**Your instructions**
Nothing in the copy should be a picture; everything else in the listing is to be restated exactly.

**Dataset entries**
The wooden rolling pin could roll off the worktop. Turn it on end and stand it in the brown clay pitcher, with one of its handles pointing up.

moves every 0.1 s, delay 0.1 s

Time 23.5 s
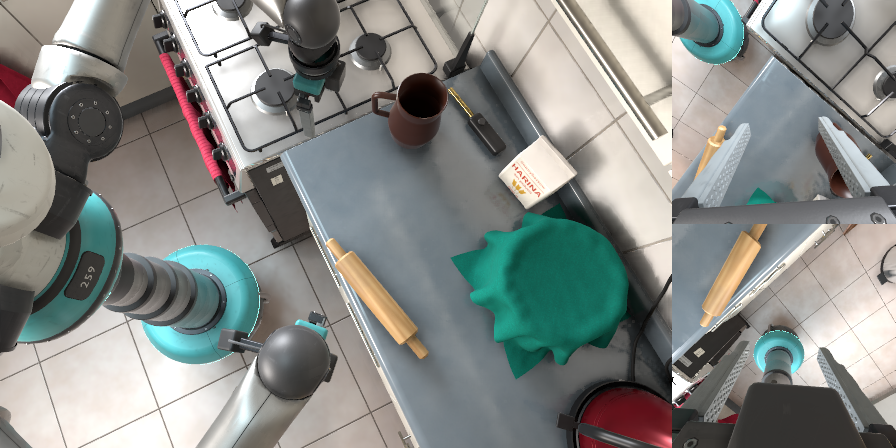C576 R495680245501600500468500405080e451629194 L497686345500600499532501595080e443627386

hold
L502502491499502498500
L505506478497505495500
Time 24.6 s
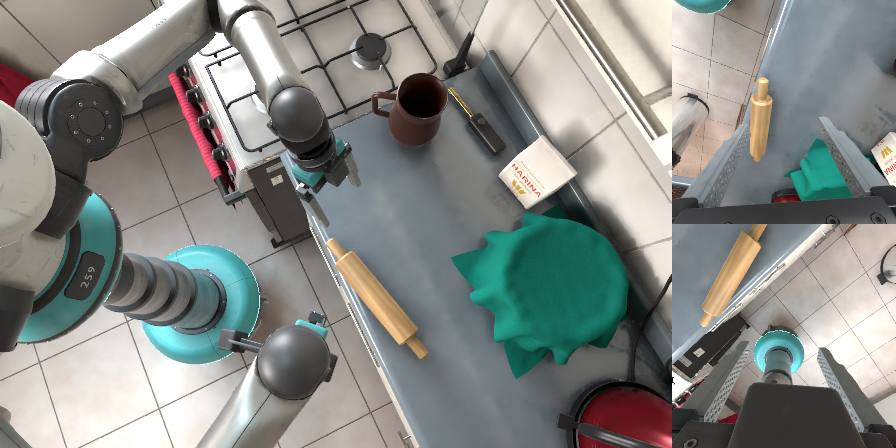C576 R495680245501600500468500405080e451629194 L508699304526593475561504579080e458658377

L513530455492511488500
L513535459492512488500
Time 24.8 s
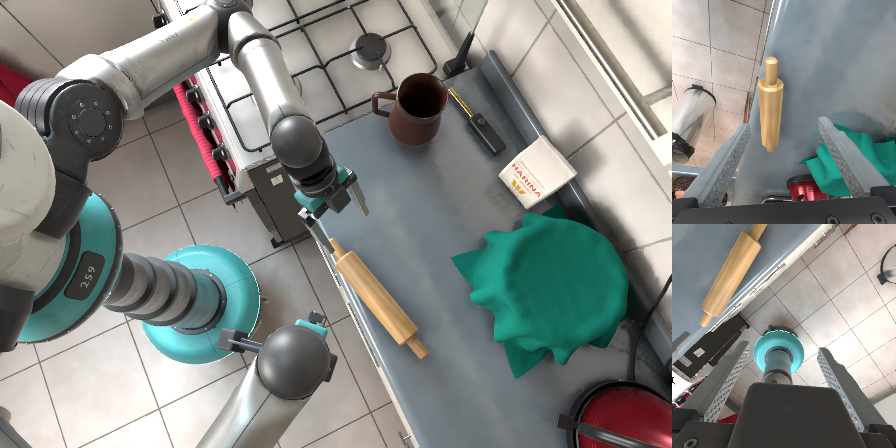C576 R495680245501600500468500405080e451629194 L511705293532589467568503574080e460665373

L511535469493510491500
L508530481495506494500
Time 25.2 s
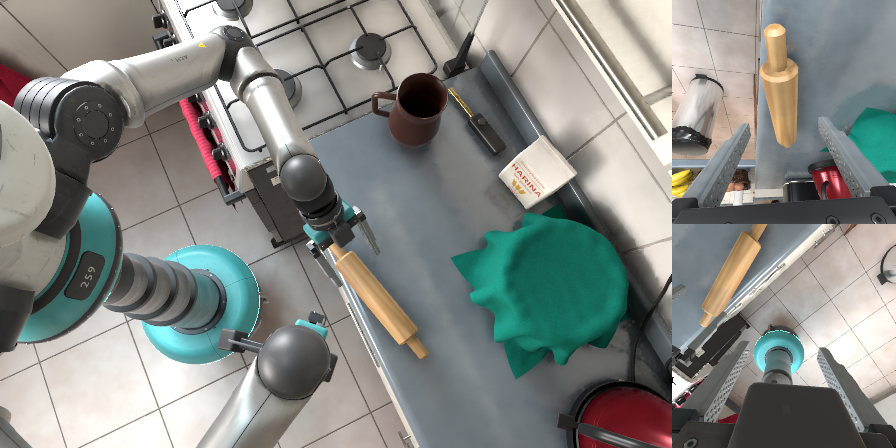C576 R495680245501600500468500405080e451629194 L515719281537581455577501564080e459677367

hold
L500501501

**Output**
The wooden rolling pin could roll off the worktop. Turn it on end and stand it in the brown clay pitcher, with one of its handles pointing up.

moves every 0.1 s, delay 0.1 s

Time 23.5 s
C576 R495680245501600500468500405080e451629194 L497686345500600499532501595080e443627386

hold
L502502491499502498500
L505506478497505495500
Time 24.6 s
C576 R495680245501600500468500405080e451629194 L508699304526593475561504579080e458658377

L513530455492511488500
L513535459492512488500
Time 24.8 s
C576 R495680245501600500468500405080e451629194 L511705293532589467568503574080e460665373

L511535469493510491500
L508530481495506494500
Time 25.2 s
C576 R495680245501600500468500405080e451629194 L515719281537581455577501564080e459677367

hold
L500501501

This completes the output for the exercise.